Aku merasa hatiku bergetar. Ada banyak hal yang ingin kukatakan, tapi kata-kata terasa tidak cukup. Namun, dalam keheningan itu, aku tahu satu hal—kami sudah melewati banyak hal bersama, meskipun kami hanya duduk di meja yang sama, di tempat yang tidak pernah kami rencanakan.

“Mungkin, kita mulai perlahan aja,” kataku akhirnya. “Tanpa terburu-buru. Kita lihat aja gimana.”

Tama menatapku dalam, seolah mencoba membaca apa yang ada di hatiku. “Jadi, kita coba?” tanyanya dengan nada yang sangat lembut.

Aku mengangguk pelan. “Kita coba. Tanpa beban.”

Kami tersenyum, dan untuk pertama kalinya, aku merasa seperti ini adalah awal yang baru, yang dimulai bukan dengan keraguan, tapi dengan harapan kecil yang mulai tumbuh. Kami belum tahu apa yang akan terjadi, tapi entah kenapa, aku merasa ini adalah langkah yang tepat. Tak ada lagi rasa takut atau kebingungan. Kami hanya perlu berjalan, perlahan, di jalan yang sudah kami pilih bersama.

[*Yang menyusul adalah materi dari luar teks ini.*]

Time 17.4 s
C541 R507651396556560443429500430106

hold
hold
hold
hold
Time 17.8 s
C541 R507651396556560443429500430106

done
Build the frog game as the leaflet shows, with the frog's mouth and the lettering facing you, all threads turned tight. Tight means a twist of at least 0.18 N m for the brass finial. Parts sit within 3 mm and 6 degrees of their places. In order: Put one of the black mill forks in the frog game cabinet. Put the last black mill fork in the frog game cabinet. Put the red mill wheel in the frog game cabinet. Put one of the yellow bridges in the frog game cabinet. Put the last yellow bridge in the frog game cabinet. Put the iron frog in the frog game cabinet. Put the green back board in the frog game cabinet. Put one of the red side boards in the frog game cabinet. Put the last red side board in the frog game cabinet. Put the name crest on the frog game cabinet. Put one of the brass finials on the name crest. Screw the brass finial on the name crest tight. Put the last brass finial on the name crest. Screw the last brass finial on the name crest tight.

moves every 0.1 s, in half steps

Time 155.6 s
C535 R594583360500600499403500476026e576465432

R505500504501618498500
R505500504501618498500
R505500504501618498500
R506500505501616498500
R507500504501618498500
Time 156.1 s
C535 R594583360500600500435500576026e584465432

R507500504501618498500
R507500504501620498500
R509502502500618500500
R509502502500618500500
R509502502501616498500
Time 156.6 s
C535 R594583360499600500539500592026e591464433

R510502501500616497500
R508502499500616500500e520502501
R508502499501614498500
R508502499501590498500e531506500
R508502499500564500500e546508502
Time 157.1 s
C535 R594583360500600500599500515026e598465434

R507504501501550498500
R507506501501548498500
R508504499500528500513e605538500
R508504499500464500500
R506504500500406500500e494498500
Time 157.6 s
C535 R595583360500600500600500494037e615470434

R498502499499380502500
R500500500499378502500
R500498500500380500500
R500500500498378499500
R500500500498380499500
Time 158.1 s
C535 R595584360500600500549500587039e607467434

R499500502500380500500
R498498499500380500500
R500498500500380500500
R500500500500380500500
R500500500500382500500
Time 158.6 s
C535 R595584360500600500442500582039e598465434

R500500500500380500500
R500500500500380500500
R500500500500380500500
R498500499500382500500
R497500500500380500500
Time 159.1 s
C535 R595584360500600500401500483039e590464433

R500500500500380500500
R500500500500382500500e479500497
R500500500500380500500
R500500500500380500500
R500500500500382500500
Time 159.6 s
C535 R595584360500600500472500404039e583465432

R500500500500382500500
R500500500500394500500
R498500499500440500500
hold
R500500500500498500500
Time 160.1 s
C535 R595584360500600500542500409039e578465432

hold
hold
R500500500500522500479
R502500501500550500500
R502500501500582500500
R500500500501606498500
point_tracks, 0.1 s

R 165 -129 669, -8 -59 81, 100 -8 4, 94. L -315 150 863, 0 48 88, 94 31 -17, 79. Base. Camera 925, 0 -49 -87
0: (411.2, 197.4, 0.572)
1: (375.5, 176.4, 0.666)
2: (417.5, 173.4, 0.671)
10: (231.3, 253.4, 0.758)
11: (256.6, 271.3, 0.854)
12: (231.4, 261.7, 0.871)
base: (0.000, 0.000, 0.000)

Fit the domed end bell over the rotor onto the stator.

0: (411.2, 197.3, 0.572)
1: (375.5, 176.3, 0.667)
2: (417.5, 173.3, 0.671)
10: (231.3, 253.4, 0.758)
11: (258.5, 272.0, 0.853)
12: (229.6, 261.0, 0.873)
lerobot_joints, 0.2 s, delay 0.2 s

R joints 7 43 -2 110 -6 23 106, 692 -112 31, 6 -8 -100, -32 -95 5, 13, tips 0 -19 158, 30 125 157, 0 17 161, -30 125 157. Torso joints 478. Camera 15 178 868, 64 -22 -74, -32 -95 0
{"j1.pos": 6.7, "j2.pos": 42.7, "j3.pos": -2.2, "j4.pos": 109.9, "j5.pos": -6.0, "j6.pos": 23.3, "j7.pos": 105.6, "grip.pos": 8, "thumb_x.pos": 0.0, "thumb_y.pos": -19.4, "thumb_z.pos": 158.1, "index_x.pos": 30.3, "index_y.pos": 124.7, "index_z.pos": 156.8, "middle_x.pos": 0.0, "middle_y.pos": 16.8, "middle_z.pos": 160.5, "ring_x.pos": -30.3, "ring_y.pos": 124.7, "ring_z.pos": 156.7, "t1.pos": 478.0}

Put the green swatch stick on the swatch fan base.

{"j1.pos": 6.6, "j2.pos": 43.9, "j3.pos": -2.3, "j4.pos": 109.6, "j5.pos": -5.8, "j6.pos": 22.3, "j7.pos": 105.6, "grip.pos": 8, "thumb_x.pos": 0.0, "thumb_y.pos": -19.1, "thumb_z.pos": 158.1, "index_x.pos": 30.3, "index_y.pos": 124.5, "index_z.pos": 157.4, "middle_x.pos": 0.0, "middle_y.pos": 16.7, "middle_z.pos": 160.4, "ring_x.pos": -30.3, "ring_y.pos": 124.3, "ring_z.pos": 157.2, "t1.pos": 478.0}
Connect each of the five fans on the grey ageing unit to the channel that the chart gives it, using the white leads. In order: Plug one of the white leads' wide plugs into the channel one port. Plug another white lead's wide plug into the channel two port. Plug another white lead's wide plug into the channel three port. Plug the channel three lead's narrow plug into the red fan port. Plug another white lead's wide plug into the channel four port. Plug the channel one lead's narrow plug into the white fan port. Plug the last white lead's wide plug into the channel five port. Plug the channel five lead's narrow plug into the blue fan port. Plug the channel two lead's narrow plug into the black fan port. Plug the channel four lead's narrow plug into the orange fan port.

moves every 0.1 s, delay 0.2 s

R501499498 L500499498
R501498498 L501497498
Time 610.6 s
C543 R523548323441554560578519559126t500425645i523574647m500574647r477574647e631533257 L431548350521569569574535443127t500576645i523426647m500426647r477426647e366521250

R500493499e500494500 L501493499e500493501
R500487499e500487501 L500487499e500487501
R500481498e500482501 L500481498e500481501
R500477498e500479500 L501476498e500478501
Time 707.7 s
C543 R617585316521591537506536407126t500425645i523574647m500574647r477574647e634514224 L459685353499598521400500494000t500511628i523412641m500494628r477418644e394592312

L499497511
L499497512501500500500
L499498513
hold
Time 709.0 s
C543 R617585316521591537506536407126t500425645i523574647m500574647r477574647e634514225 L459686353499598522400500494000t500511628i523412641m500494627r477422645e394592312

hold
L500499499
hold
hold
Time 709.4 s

Hari itu, di tempat yang sama, dengan perasaan yang berbeda, aku tahu—ini bukan akhir, melainkan awal dari sesuatu yang lebih indah. Sesuatu yang tak terduga, tetapi terasa benar.

 

Jadi, siapa bilang tempat parkir cuma buat parkir mobil? Kadang, di tempat yang nggak terduga itu, justru lahir kisah cinta yang paling bikin penasaran. Kadang, cinta datang dari hal-hal yang paling biasa, dengan cara yang paling nggak biasa.

Dan meskipun semuanya dimulai dari kebiasaan yang sederhana, siapa tahu, kebiasaan itu malah jadi awal dari sesuatu yang jauh lebih berarti. Jadi, siapa tahu? Mungkin kisah cinta kita juga bisa dimulai di tempat yang nggak terduga.